1837 political cartoon blaming Andrew Jackson for the depression |
It isn't surprising that with the economy in a shambles people would look for a fresh start in new territory. Partrick Lewis eventually took the gamble. After the disastrous foreclosure on most of his property pool he remained in town. There are no indications of what he did for employment, if anything. At some point it would have occurred to him that there was nothing left in Meriden for he and his family. In January, 1837 he sold his parent’s house for around $250, equivalent to about $7500 in current dollars. Considering he had probably made plans to move to Wisconsin Territory, and could only pay for land from the government in gold or silver, he would need cash in hand.
At a February 1, 1837 political meeting, where Lewis was one of the secretaries, two resolutions were passed that seem out of context, but may relate to his financial difficulties:
Advertisement in the May 14, 1836 Columbian Register |
After that he made plans to travel to Wisconsin Territory (Burlington, now on the Mississippi River in Iowa) to get a new start.

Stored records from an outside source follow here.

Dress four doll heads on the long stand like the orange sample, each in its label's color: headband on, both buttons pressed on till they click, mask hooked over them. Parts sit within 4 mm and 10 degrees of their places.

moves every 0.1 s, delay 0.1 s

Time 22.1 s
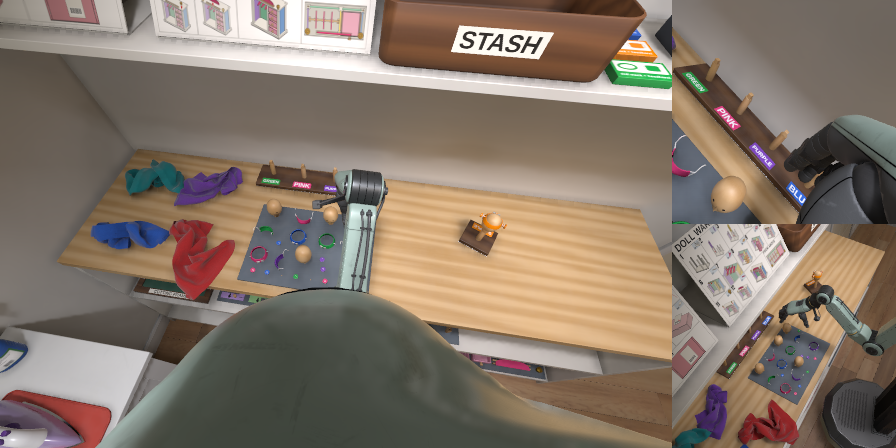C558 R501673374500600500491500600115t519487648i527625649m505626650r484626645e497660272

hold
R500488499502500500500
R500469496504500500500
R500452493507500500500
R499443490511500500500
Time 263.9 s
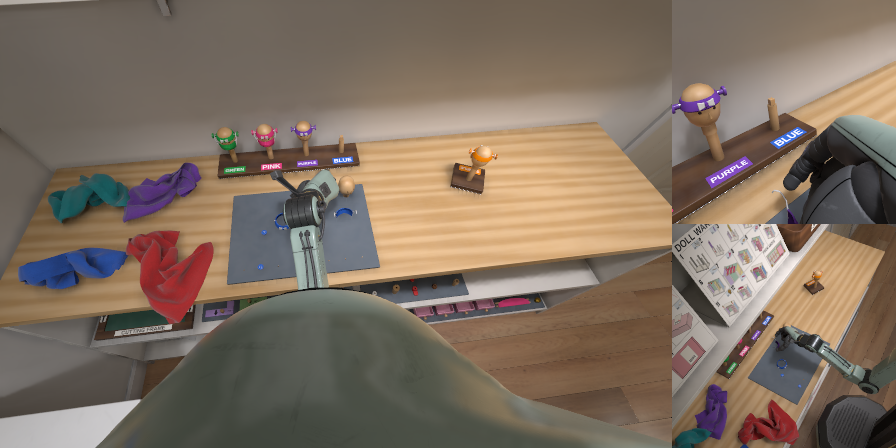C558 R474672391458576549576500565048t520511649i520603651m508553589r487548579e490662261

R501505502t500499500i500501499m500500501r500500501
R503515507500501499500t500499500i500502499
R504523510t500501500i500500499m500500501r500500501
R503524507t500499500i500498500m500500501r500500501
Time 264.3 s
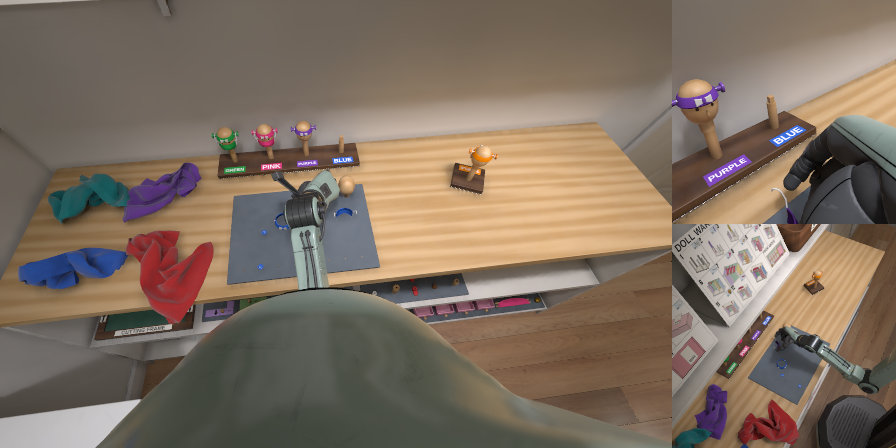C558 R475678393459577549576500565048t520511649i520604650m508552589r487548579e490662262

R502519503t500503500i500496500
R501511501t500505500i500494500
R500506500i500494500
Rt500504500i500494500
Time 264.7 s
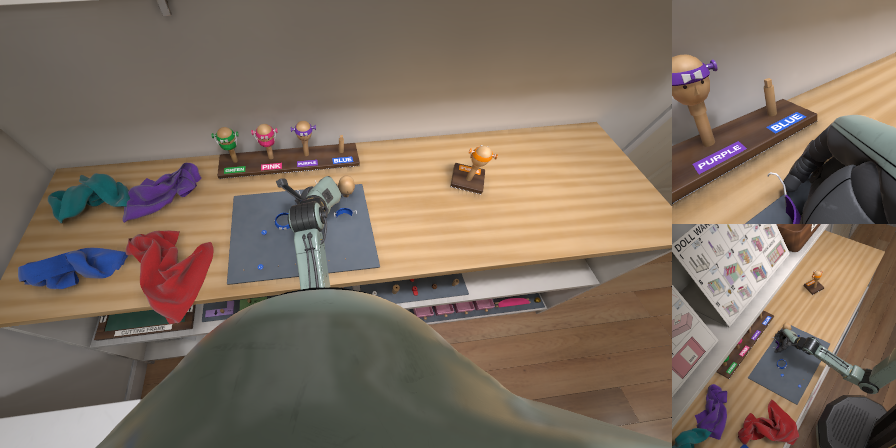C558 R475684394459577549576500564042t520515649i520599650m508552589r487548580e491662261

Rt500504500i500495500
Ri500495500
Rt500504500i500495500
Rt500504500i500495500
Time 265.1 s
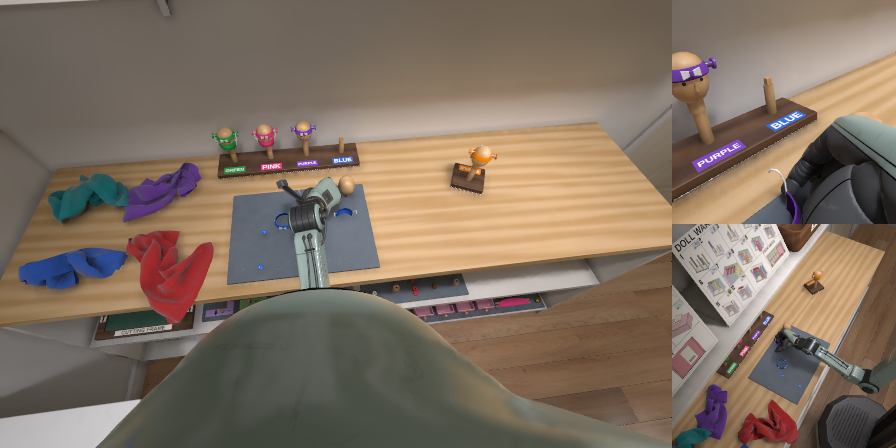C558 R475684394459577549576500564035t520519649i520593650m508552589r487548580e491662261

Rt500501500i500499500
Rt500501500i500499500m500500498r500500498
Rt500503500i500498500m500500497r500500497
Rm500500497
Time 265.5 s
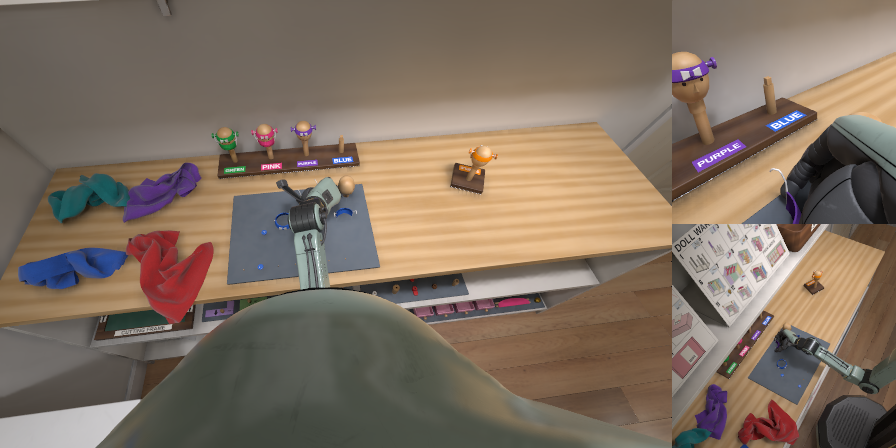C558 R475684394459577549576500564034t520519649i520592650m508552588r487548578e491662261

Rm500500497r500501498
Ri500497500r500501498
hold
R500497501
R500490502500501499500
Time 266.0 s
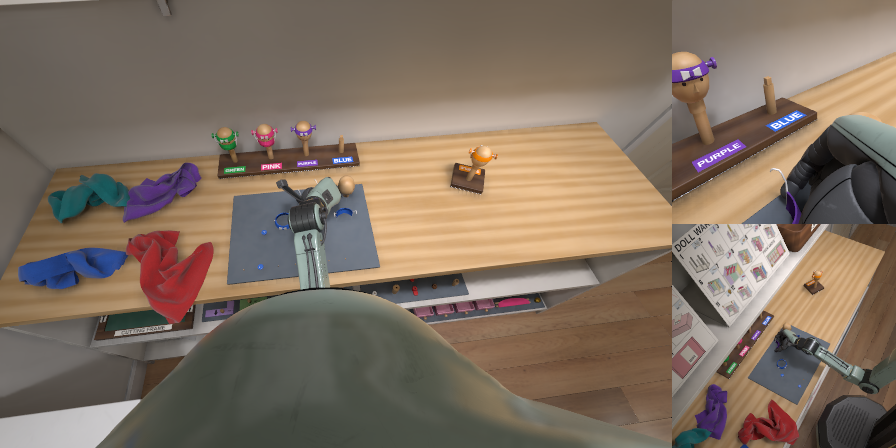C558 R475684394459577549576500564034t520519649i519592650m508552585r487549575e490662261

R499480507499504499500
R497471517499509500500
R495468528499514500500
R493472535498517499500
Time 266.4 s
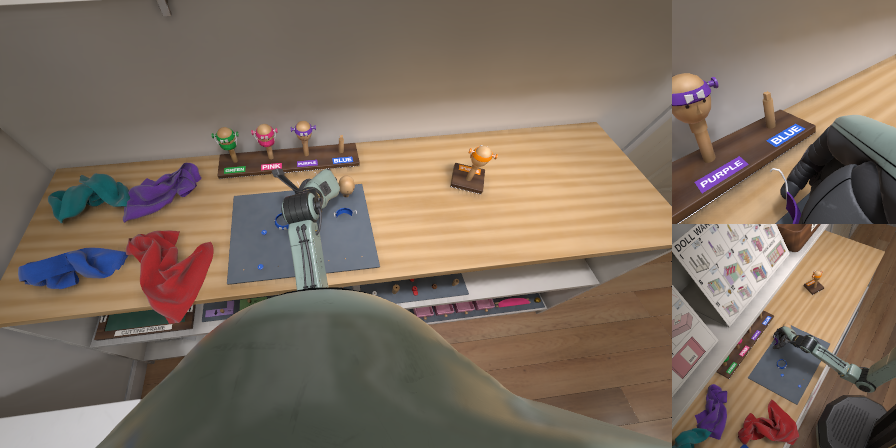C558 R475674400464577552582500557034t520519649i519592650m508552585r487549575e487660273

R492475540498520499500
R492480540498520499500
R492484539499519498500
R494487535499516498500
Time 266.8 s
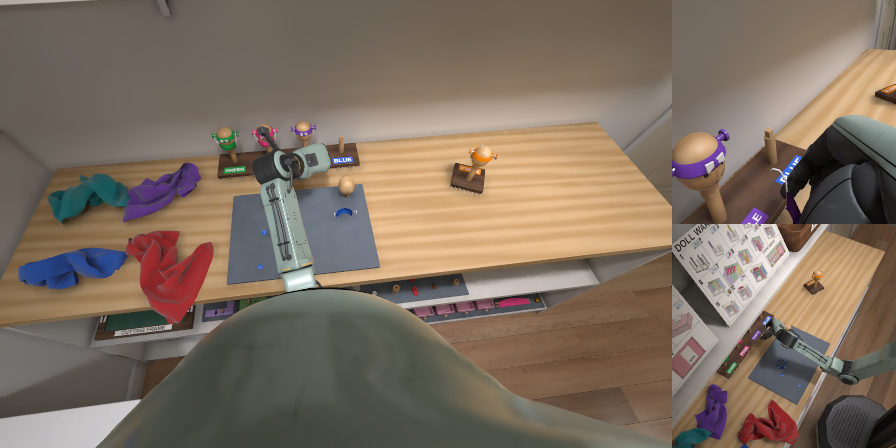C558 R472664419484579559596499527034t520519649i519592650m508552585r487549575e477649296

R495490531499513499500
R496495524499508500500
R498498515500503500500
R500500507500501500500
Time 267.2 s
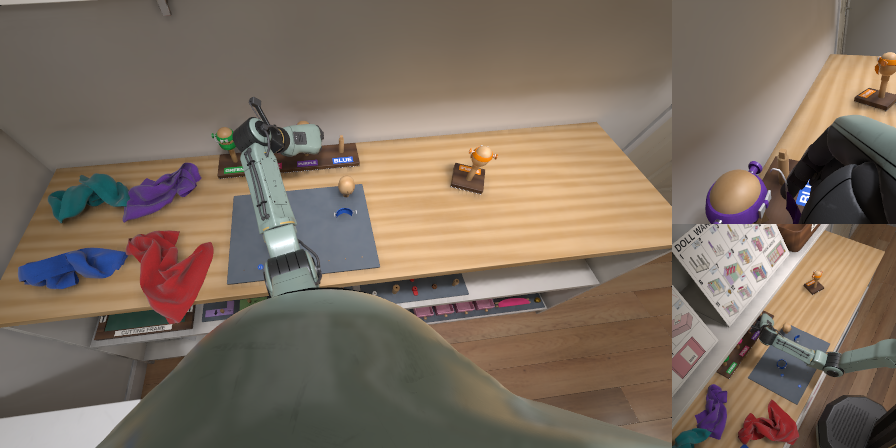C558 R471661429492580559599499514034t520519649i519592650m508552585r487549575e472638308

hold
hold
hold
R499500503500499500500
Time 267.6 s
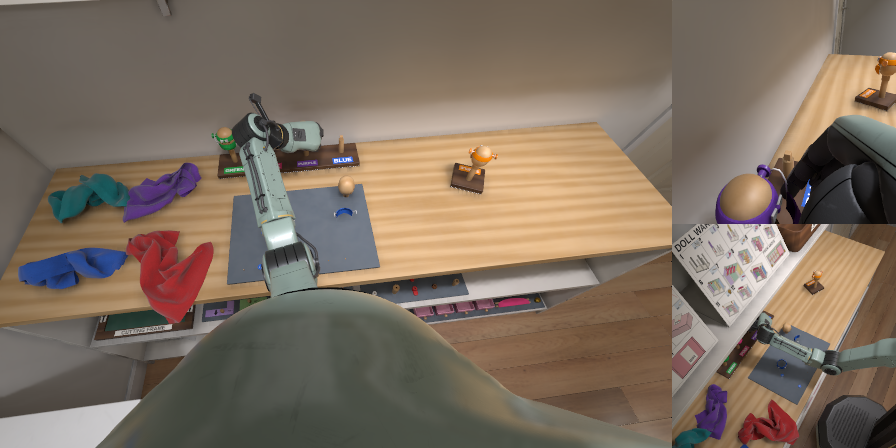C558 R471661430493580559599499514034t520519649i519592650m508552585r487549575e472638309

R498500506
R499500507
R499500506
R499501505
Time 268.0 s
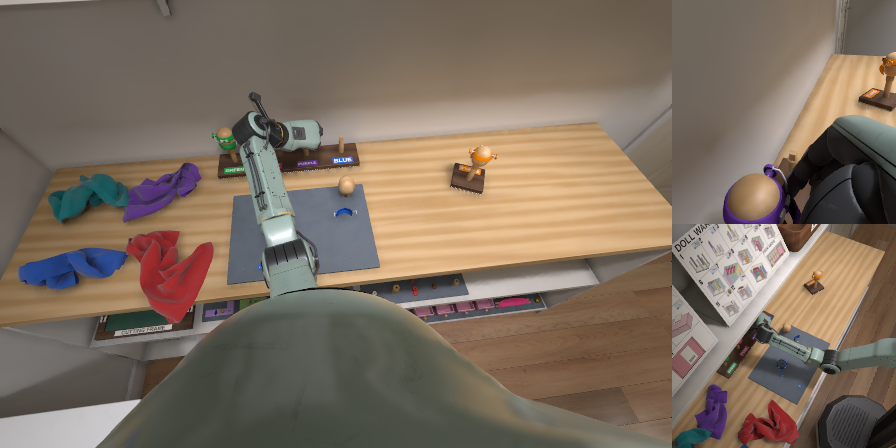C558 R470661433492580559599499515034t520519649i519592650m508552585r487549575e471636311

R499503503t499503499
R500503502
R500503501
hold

He would have easily followed the development of the territory as most newspapers carried to latest actions of Congress and the President. The Columbian Register (New Haven), for instance, published a summary in its Saturday, Aug 27, 1836 issue of an act of Congress that set apart the towns of Fort Madison and Burlington in Des Moines County. Columbian Register. Many people went west ahead of their families. They would go out, get some land and get established, and send for their family when things were settled. It didn’t work out that way for him. The window for his time in Wisconsin (now Iowa) is rather short. He was present at the meeting of the local Democratic party convention in Branford, Connecticut on February 1. After that time I can’t track his movements at all other than his death on June 13. A lot happened between those dates.